Dari sisi penjagaan dan pemeliharaan agama, lebih miris lagi. Banyak masjid ditutup dan tidak boleh menyelenggarakan shalat Jumat dengan alasan demi keselamatan dan mencegah penyebaran virus Covid-19. Tetapi tidak dibarengi dengan penutupan tempat keramaian lain seperti mall, bandara, stasiun,pasar dan lain-lain. Padahal di tempat-tempat tersebut yang notabene lebih ramai dari pada masjid malah dibiarkan tetap berjalan normal atau tidak bena-benar tutup. Sehingga wajar jika banyak yang menilai negatif terhadap kebijakan tersebut, karena terkesan kurang peduli terhadap nyawa rakyat.
Begitulah ketika standar yang digunakan oleh para pemangku kebijakan jauh dari nilai-nilai Islam. Sudah pasti kemadharatan yang ditimbulkan bukan maslahat. Padahal dari awal semestinya pemerintah cepat tanggap sehingga korban positif Covid-19 dapat diminimalisir.

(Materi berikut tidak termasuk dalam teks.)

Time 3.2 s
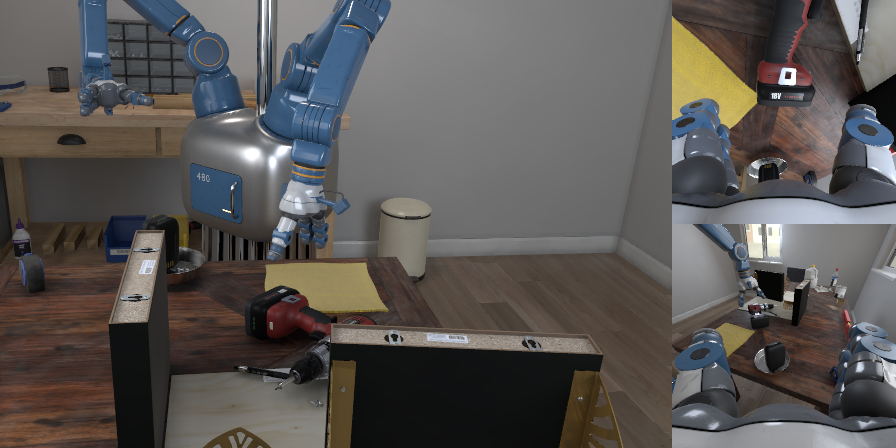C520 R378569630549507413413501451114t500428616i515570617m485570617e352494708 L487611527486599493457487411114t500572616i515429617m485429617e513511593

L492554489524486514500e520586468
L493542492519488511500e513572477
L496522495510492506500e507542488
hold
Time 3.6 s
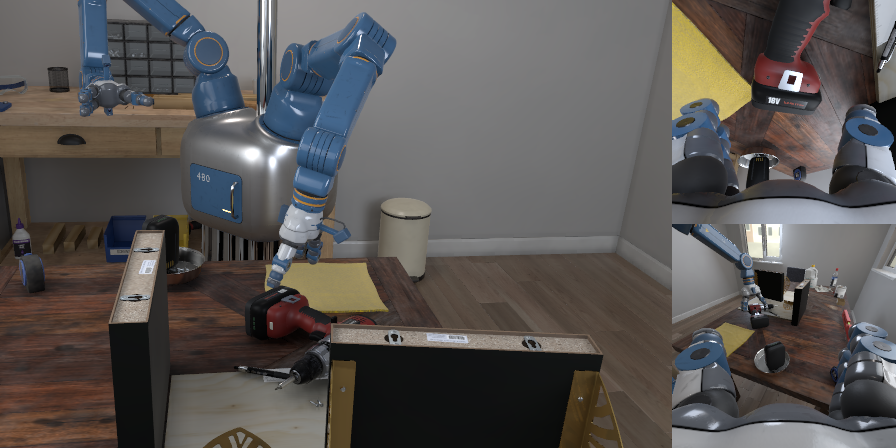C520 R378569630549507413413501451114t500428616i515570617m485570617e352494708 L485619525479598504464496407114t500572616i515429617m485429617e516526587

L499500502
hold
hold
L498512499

Dalam pandangan Islam semua permasalahan yang ada di muka bumi ini sudah ada solusinnya tinggal kita mau menerapkkannya atau tidak. Seperti yang terjadi saat ini, ketika terjadi wabah Rasulullah Saw. dan juga para sahabat telah memberikan contoh bagaimana seorang pemimpin mengambil kebijakan untuk menghindari wabah. Karantina atau isolasi pada daerah terdampak wabah adalah solusi yang tepat dan terbukti dapat memutus mata rantai penyebarannya. Sedangkan daerah lainnya tetap dibiarkan agar tetap produktif.

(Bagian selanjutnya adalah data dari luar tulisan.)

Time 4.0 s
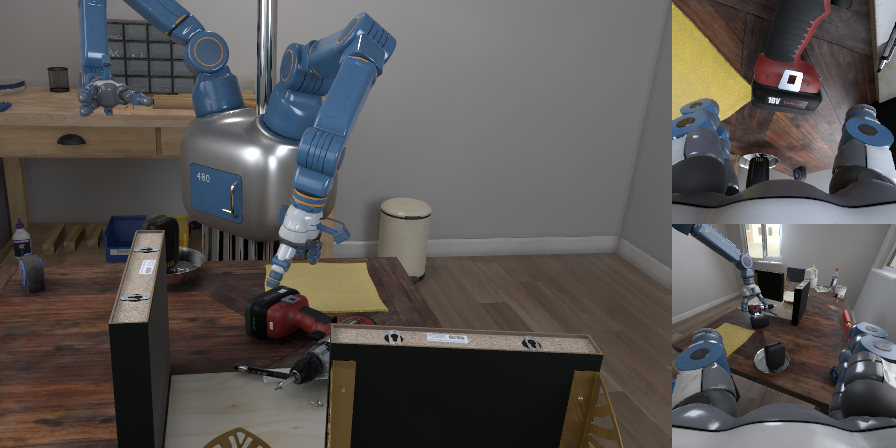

Nabi Muhamad SAW bersabda : ''Jika kalian mendengan wabah di suatu wilayah janganlah kalian memasuki wilayah tersebut dan jika terjadi wabah di tempat kalian berada janganlah kalian keluar dari wilayah itu." (HR al-Bukhari)
Karantina atau isolasi tersebut tentu dengan tidak mengabaikan pemenuhan kebutuhan pokok masyarakat. Dalam hal ini pemerintah atau penguasa yang harus mengendalikan atau menjamin kebutuhan rakyatnya karena mereka mempunyai tanggung jawab atau amanah atas rakyat yang dipimpinnya.
Islam memandang nyawa seseorang amatlah berharga apalagi nyawa banyak orang benar-benar dimuliakan dan dijunjung tinggi. Karena menghilangkan satu nyawa manusia disamakan dengan membunuh seluruh manusia (TQS al- Maidah {5}:32)
Kesempurnaan Islam tiada bandingannya di muka bumi. Lengkap dengan seperangkat aturannya mampu menyelesaikan segala macam problematika di segala aspek kehidupan. Tidak ragu lagi umat saat ini harus menyadari bahwa sistem Kapitalisme telah nyata tidak mampu menyelesaikan permasalahan termasuk dalam menangani wabah, tidak mampu menjaga jiwa, agama dan juga harta. Hanya Islam dan syariahNya yang bisa mengatasinya. Apapun yang terjadi saat ini kita harus benar-benar bersabar dan ikhlas karena itu semua adalah bagian dari qadla Allah yang baik buruknya dari Allah. Serta berikhtiar maksimal dengan berjuang untuk menegakan Islam secara kaffah dalam naungan Khilafah, niscaya kesejahteraan akan kita raih.